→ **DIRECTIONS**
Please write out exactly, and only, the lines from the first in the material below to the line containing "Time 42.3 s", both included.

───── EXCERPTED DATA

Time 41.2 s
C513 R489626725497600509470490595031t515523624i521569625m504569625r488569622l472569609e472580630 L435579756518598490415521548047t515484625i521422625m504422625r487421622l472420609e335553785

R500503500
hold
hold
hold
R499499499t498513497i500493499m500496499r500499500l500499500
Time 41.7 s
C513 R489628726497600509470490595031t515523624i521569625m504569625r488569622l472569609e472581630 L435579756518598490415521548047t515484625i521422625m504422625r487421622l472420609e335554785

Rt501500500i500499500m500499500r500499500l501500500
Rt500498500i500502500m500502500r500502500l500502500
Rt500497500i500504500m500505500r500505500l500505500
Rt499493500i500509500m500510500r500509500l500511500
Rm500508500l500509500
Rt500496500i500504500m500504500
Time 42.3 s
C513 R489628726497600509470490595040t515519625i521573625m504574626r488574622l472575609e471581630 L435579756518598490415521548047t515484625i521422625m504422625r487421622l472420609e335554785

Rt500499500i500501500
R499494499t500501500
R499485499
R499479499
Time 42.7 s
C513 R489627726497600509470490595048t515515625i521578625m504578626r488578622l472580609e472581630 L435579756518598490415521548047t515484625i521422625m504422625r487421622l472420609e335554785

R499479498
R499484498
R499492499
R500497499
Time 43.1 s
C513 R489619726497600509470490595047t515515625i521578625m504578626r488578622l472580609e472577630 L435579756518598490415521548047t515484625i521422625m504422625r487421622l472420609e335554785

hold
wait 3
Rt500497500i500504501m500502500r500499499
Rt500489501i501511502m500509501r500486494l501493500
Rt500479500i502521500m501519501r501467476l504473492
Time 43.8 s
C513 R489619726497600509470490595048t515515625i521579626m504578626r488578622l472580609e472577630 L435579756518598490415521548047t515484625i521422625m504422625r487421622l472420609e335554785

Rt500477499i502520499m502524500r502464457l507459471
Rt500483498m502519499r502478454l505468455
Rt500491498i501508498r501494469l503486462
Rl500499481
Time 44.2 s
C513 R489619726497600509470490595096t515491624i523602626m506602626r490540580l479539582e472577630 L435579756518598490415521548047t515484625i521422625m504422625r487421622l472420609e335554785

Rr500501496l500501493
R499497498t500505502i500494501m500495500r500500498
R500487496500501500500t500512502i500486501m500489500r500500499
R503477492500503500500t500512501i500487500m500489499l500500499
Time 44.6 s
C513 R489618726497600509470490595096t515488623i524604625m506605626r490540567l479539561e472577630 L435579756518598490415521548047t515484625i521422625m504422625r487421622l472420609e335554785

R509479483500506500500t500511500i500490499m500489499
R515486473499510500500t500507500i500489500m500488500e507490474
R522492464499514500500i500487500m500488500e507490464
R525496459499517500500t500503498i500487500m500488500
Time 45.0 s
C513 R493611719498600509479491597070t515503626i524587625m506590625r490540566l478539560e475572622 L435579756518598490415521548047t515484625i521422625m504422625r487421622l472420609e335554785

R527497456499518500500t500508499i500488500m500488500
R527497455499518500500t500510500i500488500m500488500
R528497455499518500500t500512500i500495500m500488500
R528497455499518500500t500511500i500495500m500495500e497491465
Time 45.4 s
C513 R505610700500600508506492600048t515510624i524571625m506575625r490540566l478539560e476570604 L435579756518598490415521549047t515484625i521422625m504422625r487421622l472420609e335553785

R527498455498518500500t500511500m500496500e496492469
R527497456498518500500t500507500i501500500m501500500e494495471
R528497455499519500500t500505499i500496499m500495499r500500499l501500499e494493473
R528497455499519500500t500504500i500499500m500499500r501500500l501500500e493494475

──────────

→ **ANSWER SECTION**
Time 41.2 s
C513 R489626725497600509470490595031t515523624i521569625m504569625r488569622l472569609e472580630 L435579756518598490415521548047t515484625i521422625m504422625r487421622l472420609e335553785

R500503500
hold
hold
hold
R499499499t498513497i500493499m500496499r500499500l500499500
Time 41.7 s
C513 R489628726497600509470490595031t515523624i521569625m504569625r488569622l472569609e472581630 L435579756518598490415521548047t515484625i521422625m504422625r487421622l472420609e335554785

Rt501500500i500499500m500499500r500499500l501500500
Rt500498500i500502500m500502500r500502500l500502500
Rt500497500i500504500m500505500r500505500l500505500
Rt499493500i500509500m500510500r500509500l500511500
Rm500508500l500509500
Rt500496500i500504500m500504500
Time 42.3 s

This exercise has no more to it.